La tierra de la gran promesa, Juan Villoro, p. 102
Nunca olvidaría los ojos
descomunalmente abiertos del cineasta, sus manos grandes de luchador, su voz
levemente rasposa. En la oscuridad de un cine, le gustaba ver el cono luminoso
que salía de la cabina de proyección y en el que flotaban corpúsculos de polvo
que parecían chispas. La voz de Buñuel tenía esa cualidad, un resplandor
nimbado de impurezas.
A los quince años, gracias al
amigo de un amigo, logró colarse a la tertulia de La Veiga. Bebió un café con
leche en un vaso de vidrio grueso mientras el viejo león expresaba su deseo de
filmar como quien dirige un sueño. Aquella tarde contó que cuando el cine llegó
a Zaragoza la gente se asustaba con los movimientos y tenía que hacer un enorme
esfuerzo físico para seguirlos:
-Acababan agotados; ir al cine
era como ir al gimnasio. Ahora pongo el mismo empeño en soñar. Dormir cansa -se
llevó a los labios una bebida que en su inexperiencia Diego no alcanzó a descifrar;
lo hacía despacio, como si bebiera mercurio.

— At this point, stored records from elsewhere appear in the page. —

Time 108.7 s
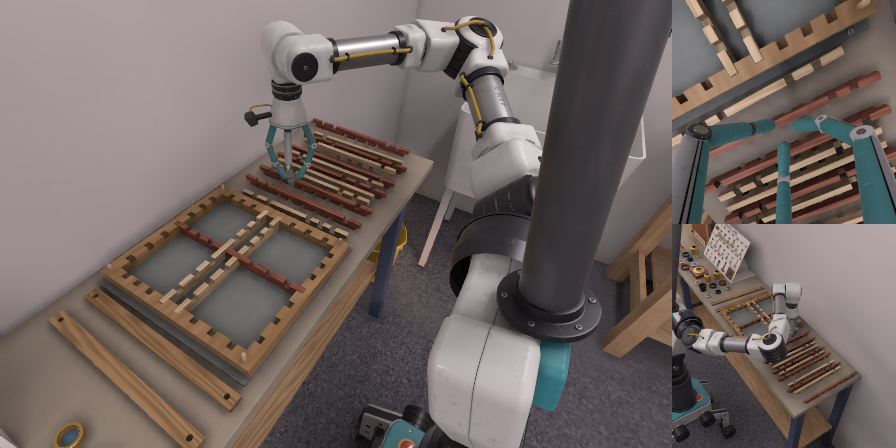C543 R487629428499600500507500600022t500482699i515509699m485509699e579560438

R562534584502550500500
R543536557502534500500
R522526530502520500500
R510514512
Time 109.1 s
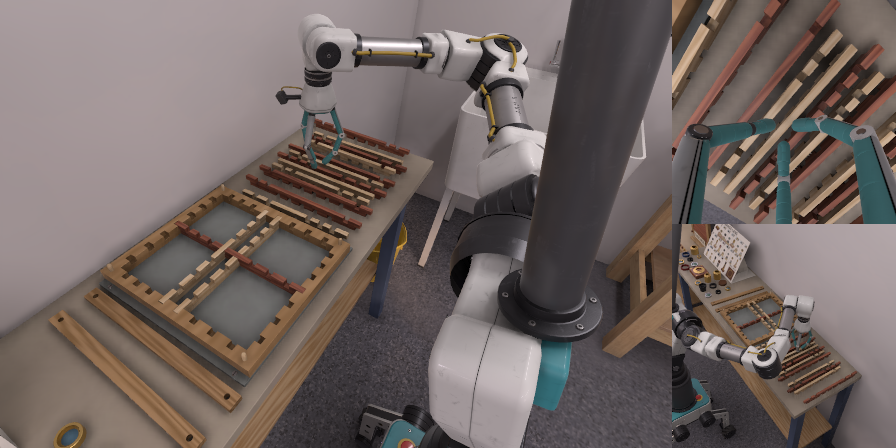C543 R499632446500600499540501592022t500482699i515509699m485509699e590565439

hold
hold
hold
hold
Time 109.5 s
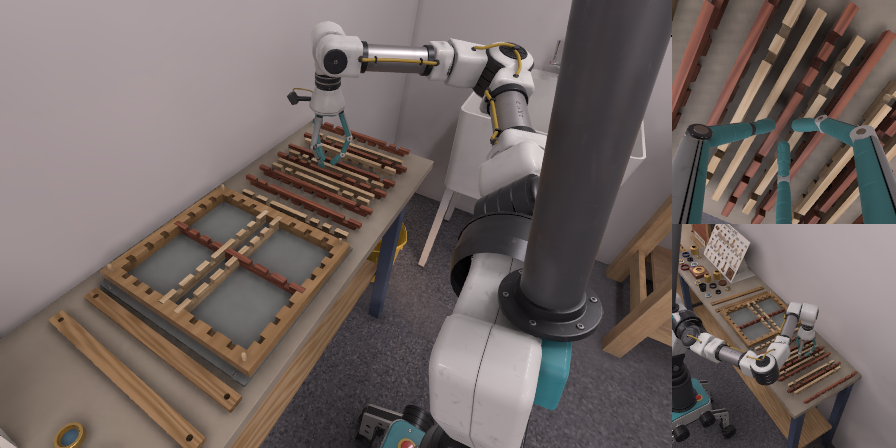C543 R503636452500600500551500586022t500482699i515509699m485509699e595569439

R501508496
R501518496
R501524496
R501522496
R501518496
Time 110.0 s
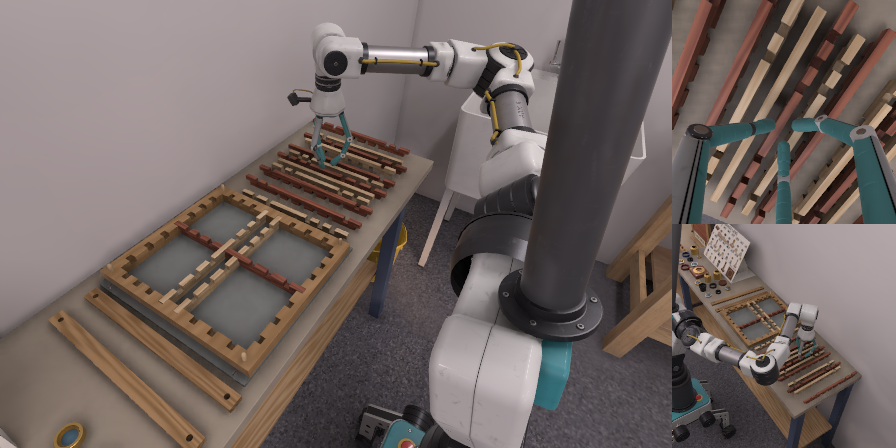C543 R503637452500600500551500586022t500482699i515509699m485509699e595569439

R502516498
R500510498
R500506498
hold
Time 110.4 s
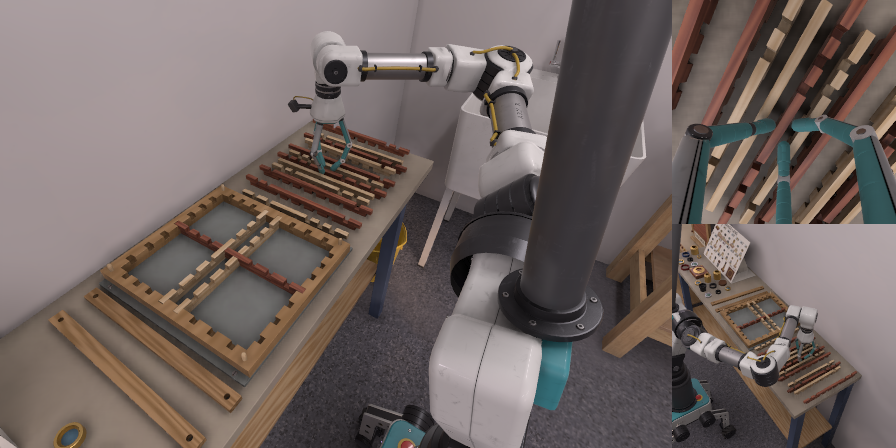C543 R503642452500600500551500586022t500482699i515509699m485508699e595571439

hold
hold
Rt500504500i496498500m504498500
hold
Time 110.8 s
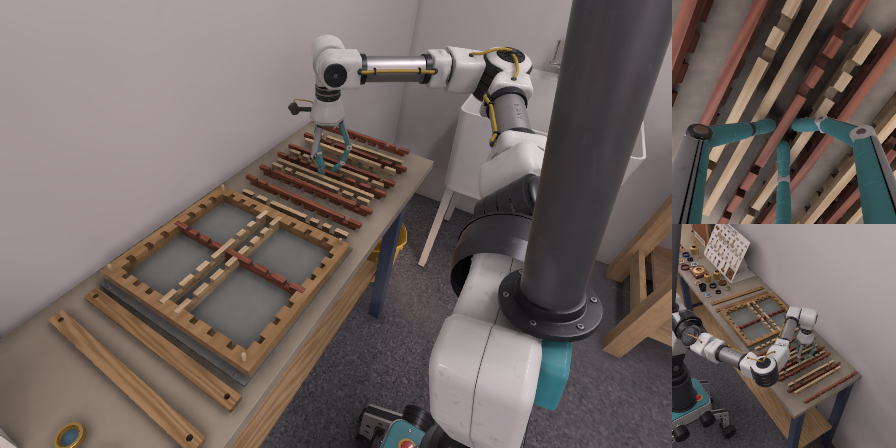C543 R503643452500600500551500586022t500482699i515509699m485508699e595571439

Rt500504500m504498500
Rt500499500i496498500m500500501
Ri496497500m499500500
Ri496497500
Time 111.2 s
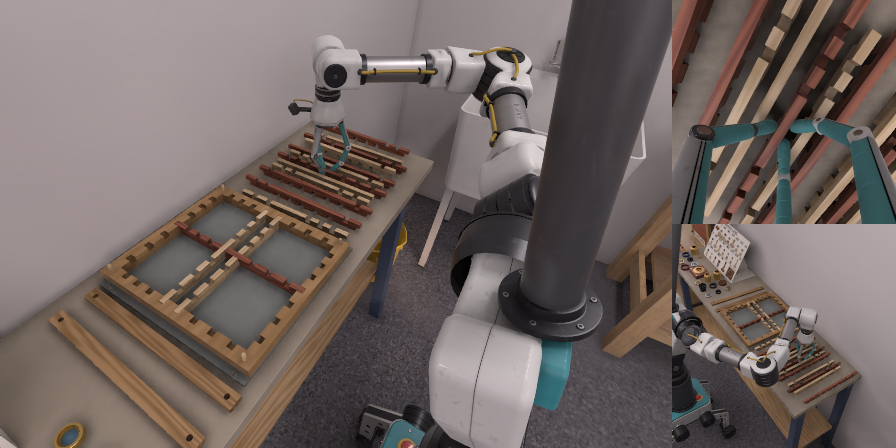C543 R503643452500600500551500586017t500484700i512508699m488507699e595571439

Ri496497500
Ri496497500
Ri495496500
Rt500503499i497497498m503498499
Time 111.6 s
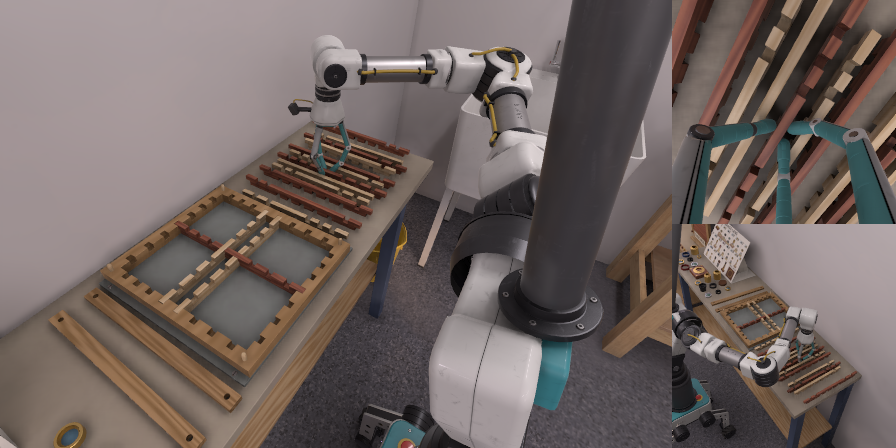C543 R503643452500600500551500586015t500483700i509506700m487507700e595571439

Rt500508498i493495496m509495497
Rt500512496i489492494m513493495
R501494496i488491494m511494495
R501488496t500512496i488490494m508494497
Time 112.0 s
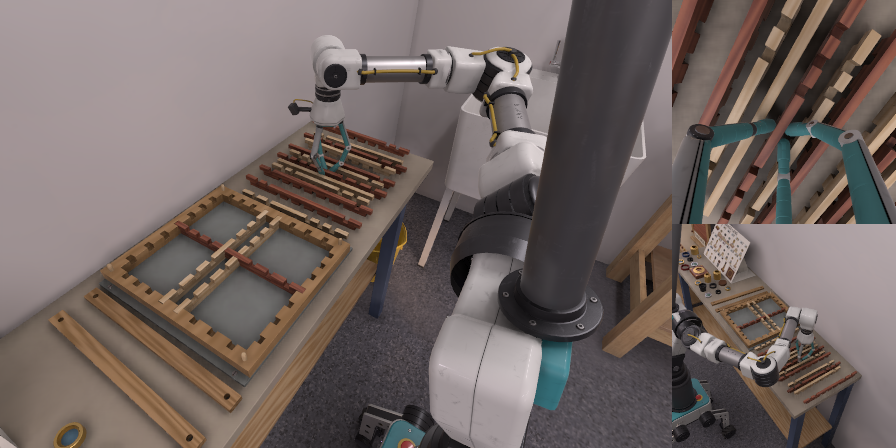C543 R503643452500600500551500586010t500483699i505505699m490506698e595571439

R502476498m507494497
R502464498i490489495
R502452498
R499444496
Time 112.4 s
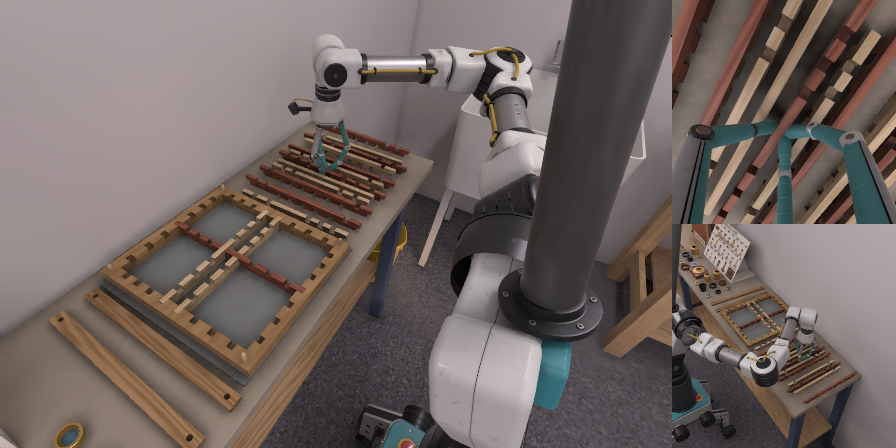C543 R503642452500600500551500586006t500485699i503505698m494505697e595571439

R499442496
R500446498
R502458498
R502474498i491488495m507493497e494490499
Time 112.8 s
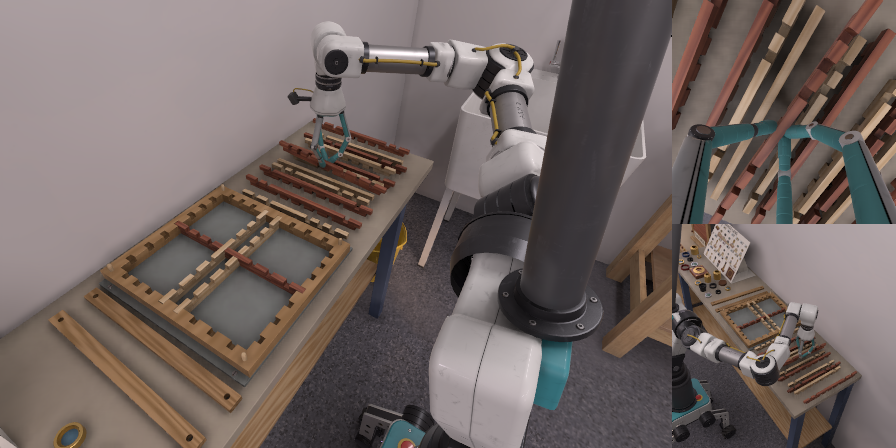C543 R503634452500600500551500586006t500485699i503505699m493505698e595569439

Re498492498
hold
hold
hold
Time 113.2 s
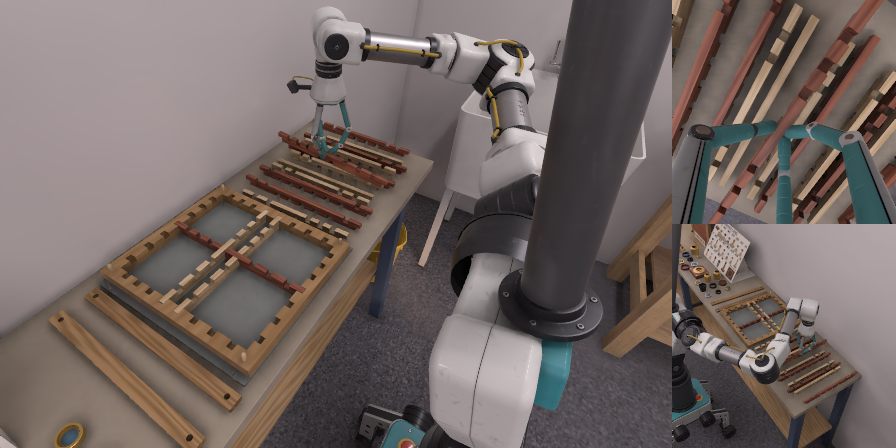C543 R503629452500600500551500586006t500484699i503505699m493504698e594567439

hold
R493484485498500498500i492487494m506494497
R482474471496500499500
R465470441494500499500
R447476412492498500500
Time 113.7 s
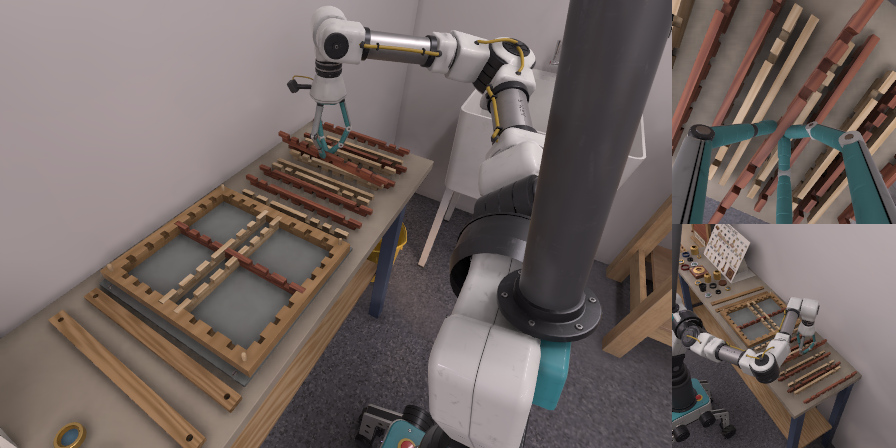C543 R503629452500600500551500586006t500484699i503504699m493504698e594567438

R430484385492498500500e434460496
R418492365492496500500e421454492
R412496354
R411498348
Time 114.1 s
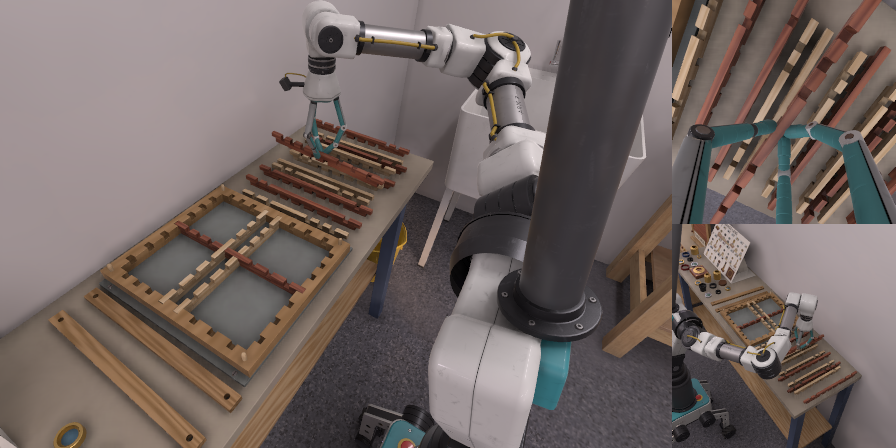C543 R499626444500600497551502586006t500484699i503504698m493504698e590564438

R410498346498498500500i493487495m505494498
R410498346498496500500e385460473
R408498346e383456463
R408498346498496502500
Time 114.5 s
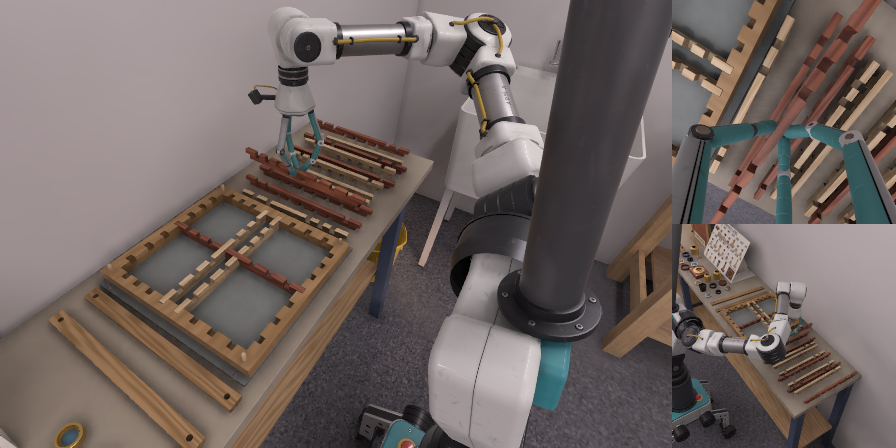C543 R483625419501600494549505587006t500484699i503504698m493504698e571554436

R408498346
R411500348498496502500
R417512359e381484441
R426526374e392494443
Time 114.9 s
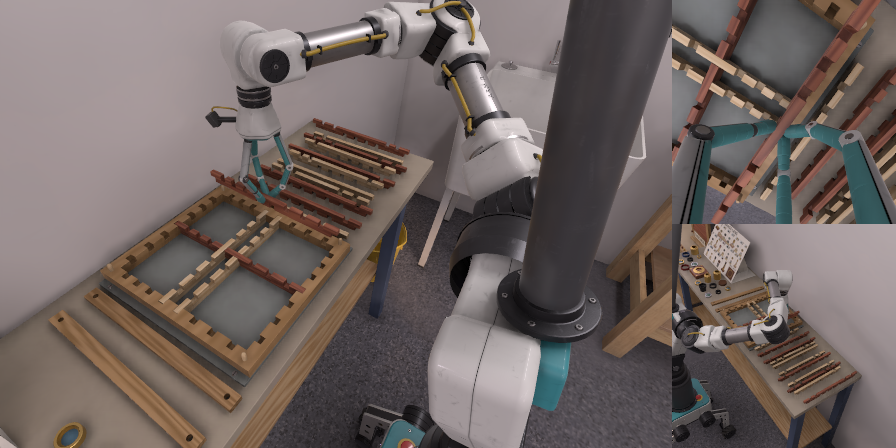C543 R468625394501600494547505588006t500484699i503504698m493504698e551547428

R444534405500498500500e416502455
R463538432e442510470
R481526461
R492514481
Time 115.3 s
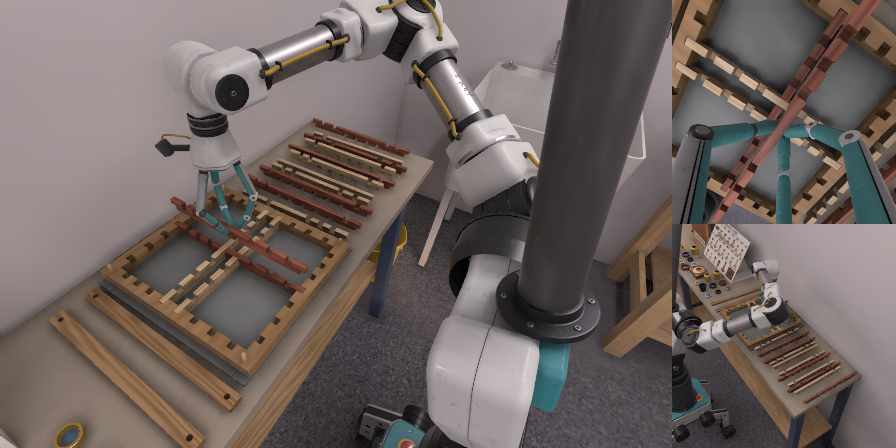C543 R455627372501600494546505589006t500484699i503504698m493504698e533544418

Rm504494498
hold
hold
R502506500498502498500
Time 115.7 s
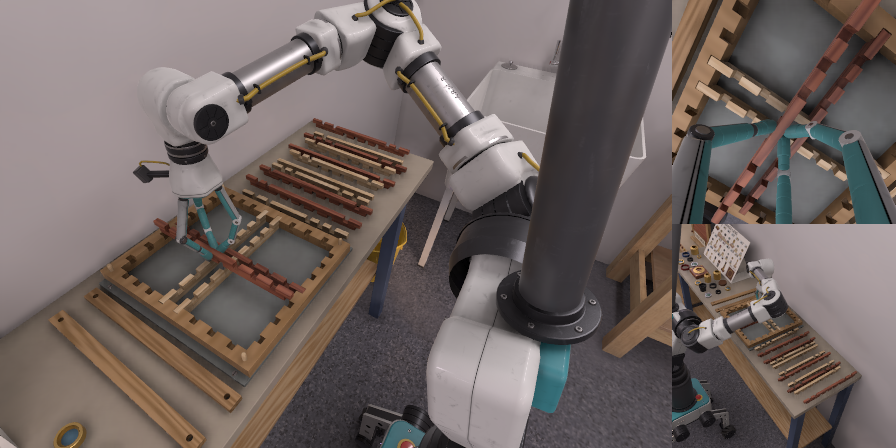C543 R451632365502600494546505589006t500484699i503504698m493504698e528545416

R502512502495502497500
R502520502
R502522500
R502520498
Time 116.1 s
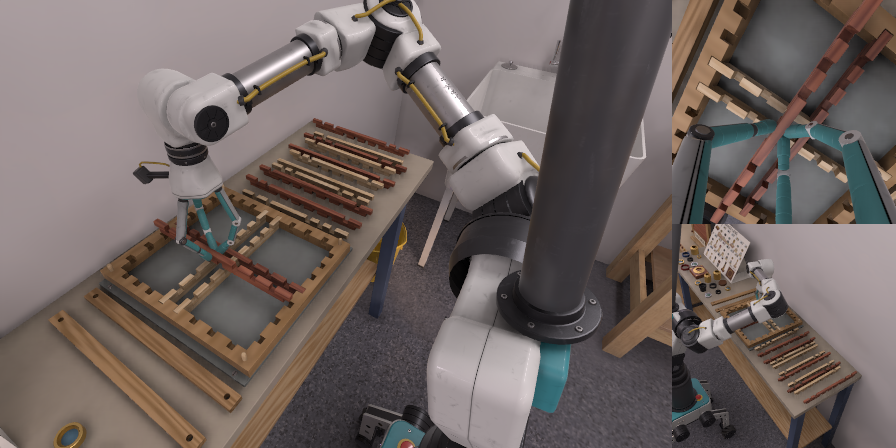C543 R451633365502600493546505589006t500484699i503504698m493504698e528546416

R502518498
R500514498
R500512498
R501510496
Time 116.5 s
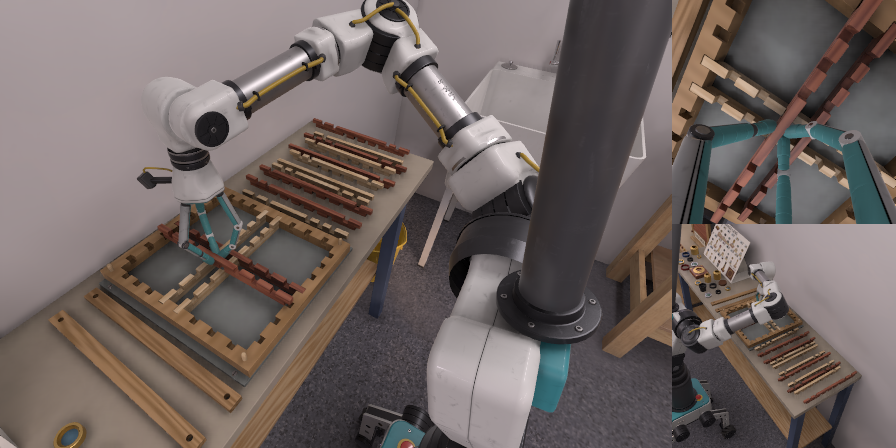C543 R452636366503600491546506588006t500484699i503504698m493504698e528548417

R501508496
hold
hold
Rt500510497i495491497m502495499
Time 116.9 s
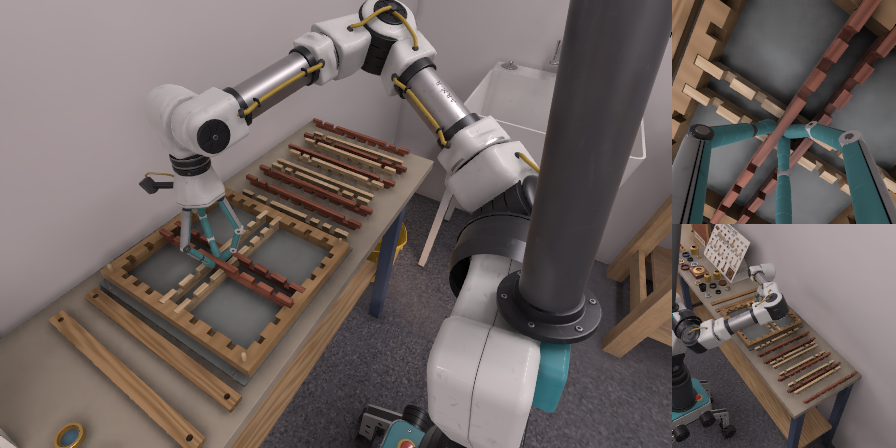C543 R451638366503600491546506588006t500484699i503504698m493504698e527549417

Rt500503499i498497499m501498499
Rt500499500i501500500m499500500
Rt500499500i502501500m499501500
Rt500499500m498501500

Buñuel hablaba con seguridad pero
en un tono llano, ajeno a cualquier alarde. Tenía una extraña forma de ser,
simultáneamente, simbólico y literal. Un amigo le diría años después que
cualquier frase de Buñuel podía ser entendida "a la francesa" o
"a la aragonesa", en clave metafórica o con granítico realismo.
Esa tarde, el cineasta contó la
leyenda de un pintor que comía cerdo crudo para tener las pesadillas que luego
pintaba. El más célebre de sus cuadros se llamaba, precisamente, La pesadilla.
En ese lienzo, la cabeza de un caballo asoma tras una cortina para espiar a una
mujer que yace desmayada bajo el influjo de una criatura demoniaca. Buñuel
describió el cuadro en detalle y elogió el deseo del pintor de concebir pesadillas
comiendo cerdo crudo y comentó que él se conformaba con el jamón serrano.